Bab Pertama: Islam dan Kepemimpinan Perempuan yang terbagi pada tujuh sub-bab. Namun, saya hanya akan membahas tiga dari tujuh sub-bab tersebut. Sub-bab pertama adalah Islam dan Kepemimpinan Perempuan yang pada sub-bab ini disajikan Q.S. Al-Hujurat 49:13 yang membahas tentang keutamaan ajaran Islam yang memandang manusia secara setara dengan tidak membeda-bedakan mereka berdasarkan kelas sosial, ras, dan jenis kelamin. Dalam agama Islam yang menjadi pembeda adalah kualitas ketakwaan dan kebaikan selama hidup di dunia untuk menjadi warisan amal baik yang ditinggalkannya setelah meninggal.
Selanjutnya, pada sub-bab dijelaskan orang yang pertama kali menghayati kebenaran Islam adalah seorang peremuan bernama Khadijah, istri Rasulullah yang menyampaikan ajaran Allah. Khadijah sangat mendukung perjuangan Nabi dengan memberikan sebagian besar hartanya untuk menjalankan dakwah. Hal inilah yang membuat Nabi sangat terkesima terhadap Khadijah atas pengorbanan yang ia berikan. Perempuan lain yang sangat disayang Nabi adalah Aisyah. Nabi memberikan banyak ilmu pengetahuan padanya sehingga ia tumbuh dan berkembang sebagai ahli ilmu agama Islam dan ahli sastra, sehingga banyak sahabat Nabi dan para penerusnya berguru padanya. Tidak lupa juga pada sosok Fatimah, seorang anak perempuan kesayangan Nabi, tetapi tidak dalam bentuk dimanjakan dengan harta dan kebesaran nama orangtua, melainkan dengan mendidiknya dengan pembentukan mental yang kuat dan penuh kesahajaan.

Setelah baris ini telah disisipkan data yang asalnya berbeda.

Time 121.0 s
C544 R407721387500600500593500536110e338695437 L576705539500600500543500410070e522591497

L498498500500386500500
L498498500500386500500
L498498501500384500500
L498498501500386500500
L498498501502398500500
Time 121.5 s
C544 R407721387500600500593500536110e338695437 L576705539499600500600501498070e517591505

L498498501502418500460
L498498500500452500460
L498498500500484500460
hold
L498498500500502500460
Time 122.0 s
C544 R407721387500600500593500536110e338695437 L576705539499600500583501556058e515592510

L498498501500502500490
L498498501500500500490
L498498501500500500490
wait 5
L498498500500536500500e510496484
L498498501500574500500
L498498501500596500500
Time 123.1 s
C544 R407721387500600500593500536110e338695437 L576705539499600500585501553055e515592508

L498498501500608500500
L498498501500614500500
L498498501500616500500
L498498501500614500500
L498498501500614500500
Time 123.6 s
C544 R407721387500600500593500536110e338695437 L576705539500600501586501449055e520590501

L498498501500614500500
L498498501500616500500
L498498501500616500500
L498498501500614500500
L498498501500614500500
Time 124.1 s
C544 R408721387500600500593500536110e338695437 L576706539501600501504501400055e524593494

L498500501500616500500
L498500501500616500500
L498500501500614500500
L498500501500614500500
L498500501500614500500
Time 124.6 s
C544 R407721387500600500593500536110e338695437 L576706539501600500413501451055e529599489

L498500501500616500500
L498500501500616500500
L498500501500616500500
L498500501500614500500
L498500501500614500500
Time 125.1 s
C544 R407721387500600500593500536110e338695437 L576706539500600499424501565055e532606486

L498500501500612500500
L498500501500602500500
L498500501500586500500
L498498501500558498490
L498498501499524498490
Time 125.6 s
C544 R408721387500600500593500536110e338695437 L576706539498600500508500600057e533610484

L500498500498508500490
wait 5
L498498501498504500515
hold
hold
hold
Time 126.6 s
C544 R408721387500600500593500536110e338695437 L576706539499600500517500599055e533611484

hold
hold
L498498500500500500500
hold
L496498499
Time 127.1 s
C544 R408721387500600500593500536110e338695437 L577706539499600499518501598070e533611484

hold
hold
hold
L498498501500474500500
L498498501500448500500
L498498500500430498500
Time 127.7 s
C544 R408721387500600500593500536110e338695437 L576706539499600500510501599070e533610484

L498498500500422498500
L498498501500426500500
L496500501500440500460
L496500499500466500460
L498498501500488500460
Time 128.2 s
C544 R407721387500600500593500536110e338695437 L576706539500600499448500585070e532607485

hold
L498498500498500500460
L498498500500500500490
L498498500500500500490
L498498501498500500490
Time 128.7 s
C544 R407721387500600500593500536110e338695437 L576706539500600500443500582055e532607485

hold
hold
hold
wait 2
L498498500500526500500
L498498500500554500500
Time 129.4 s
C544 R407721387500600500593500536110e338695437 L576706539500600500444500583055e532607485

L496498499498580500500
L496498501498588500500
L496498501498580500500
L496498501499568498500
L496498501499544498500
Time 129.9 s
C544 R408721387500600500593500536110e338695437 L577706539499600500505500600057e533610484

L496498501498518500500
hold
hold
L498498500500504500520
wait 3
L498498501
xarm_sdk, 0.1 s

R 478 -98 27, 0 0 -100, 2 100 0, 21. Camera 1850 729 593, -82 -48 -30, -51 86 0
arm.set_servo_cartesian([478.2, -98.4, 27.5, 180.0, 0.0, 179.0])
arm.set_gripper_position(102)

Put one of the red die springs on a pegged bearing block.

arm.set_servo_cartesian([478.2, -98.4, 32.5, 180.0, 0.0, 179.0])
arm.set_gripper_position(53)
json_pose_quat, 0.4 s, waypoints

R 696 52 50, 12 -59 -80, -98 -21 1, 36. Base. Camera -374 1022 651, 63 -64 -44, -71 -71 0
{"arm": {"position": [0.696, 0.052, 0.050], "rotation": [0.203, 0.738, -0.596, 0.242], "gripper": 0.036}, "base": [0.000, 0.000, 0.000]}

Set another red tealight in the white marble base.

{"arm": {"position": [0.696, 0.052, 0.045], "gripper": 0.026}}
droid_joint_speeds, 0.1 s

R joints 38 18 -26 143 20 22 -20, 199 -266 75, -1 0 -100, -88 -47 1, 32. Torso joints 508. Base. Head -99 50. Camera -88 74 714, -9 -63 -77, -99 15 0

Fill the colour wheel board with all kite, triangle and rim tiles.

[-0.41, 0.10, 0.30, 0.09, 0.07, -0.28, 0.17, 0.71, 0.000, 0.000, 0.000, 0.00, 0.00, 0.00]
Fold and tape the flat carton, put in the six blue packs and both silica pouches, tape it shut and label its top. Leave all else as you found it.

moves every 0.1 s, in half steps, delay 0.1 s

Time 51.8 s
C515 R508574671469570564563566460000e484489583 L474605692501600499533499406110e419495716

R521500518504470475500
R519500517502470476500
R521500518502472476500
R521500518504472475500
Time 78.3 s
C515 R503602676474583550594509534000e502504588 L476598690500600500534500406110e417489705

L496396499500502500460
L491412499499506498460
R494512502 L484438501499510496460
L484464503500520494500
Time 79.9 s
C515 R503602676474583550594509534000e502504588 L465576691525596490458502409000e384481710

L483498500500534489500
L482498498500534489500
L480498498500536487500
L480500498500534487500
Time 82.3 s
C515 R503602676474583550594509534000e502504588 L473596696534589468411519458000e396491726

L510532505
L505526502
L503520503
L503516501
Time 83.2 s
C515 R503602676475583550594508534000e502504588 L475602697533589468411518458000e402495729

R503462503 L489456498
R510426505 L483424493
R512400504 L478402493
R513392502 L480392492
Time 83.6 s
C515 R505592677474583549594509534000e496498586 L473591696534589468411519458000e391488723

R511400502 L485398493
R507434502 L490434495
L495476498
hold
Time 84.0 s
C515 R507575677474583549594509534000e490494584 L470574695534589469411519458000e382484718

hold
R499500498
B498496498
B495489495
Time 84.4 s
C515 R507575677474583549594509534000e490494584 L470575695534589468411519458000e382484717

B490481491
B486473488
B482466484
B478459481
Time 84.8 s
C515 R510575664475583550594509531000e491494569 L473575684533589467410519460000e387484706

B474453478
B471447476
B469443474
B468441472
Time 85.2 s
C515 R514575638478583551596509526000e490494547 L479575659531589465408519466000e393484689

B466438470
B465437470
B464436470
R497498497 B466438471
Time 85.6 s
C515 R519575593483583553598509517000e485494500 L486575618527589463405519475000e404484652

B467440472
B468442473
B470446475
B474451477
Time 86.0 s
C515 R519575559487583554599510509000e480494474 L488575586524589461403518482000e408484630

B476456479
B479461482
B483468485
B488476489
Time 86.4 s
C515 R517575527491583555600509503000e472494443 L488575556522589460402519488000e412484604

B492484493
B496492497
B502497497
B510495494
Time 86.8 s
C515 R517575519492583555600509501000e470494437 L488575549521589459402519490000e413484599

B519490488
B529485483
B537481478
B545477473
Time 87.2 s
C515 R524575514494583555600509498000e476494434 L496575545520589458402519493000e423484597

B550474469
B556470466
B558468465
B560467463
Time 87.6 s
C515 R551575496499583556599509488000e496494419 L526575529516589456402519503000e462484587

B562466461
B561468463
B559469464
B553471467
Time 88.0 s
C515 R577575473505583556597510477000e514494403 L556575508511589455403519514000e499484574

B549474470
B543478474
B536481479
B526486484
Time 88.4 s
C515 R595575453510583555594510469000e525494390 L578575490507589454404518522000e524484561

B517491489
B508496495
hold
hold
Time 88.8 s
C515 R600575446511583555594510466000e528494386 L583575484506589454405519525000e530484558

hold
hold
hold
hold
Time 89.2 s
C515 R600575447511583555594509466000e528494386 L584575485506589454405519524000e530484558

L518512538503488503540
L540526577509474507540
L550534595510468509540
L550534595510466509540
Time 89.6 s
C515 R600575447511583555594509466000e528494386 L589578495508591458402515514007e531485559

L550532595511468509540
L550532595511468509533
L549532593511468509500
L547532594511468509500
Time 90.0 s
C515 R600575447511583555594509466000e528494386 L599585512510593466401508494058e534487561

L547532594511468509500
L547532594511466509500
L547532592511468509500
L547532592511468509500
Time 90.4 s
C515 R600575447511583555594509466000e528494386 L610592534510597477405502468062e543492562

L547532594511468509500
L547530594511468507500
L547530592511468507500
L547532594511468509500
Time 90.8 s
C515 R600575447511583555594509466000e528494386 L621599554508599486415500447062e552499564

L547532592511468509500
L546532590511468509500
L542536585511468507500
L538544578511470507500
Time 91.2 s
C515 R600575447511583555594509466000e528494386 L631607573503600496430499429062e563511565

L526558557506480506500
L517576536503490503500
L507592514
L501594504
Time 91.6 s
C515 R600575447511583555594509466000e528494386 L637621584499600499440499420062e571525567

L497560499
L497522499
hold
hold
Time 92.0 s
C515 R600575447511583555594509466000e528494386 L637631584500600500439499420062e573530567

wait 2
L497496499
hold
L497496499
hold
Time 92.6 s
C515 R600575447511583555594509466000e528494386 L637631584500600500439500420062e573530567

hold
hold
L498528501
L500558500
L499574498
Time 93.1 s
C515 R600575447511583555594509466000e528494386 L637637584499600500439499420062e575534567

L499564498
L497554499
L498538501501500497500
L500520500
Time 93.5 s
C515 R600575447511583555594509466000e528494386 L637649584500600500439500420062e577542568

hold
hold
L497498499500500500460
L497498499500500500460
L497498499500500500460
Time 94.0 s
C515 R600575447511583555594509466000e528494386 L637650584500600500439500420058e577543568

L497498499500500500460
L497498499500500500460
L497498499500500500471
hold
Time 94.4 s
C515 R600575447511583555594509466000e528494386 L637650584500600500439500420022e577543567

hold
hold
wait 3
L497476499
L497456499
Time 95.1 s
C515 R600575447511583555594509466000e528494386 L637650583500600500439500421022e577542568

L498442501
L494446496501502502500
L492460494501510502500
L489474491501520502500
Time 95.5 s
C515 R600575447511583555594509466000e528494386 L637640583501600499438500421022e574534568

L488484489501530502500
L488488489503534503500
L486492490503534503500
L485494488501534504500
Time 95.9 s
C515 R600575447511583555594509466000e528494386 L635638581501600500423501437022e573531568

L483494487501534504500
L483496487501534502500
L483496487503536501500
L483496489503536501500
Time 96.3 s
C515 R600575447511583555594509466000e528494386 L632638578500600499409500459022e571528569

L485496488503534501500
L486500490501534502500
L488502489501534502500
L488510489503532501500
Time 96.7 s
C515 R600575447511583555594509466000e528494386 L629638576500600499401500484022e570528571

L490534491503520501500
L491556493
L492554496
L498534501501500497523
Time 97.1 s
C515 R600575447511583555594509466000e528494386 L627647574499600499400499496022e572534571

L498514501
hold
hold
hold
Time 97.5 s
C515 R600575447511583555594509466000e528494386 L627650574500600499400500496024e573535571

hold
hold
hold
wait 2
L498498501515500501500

Ketiga perempuan tersebut merupakan sosok yang paling disayangi Nabi sepanjang hidupnya. Pada saat itu, perempuan dianggap sebagai manusia tidak utuh, dianggap aib, bahkan diremehkan. Setiap kelahiran perempuan, bangsa Arab tidak segan untuk membunuh bayi perempuan. Namun, setelah Muhammad bin Abdullah lahir lalu menjadi Nabi dan Rasul, martabat perempuan sama dengan laki-laki, terutama dalam bidang ilmu pengetahuan. Hal ini pulalah yang menjadi dasar kepemimpinan perempuan dalam pandangan Islam.
Allah menciptakan manusia, baik laki-laki maupun perempuan tidak lain hanyalah untuk menjadi pemimpin (Q.S. Al-Baqoroh: 30). Dalam hal ini, pemimpin dimaknai dengan cakupan yang sangat luas. Ia dapat menjadi pemimpin pemerintahan, pemimpin keluarga, dan pemimpin untuk dirinya sendiri. Namun dalam hal ini, yang lebih penting bagi manusia adalah menjadi pemimpin untuk dirinya sendiri, yaitu bertanggung jawab pada yang harus diemban dan melaksanakannya dengan penuh amanah. Berdasarkan hal tersebut, tidak ada larangan bagi perempuan untuk menjadi pemimpin.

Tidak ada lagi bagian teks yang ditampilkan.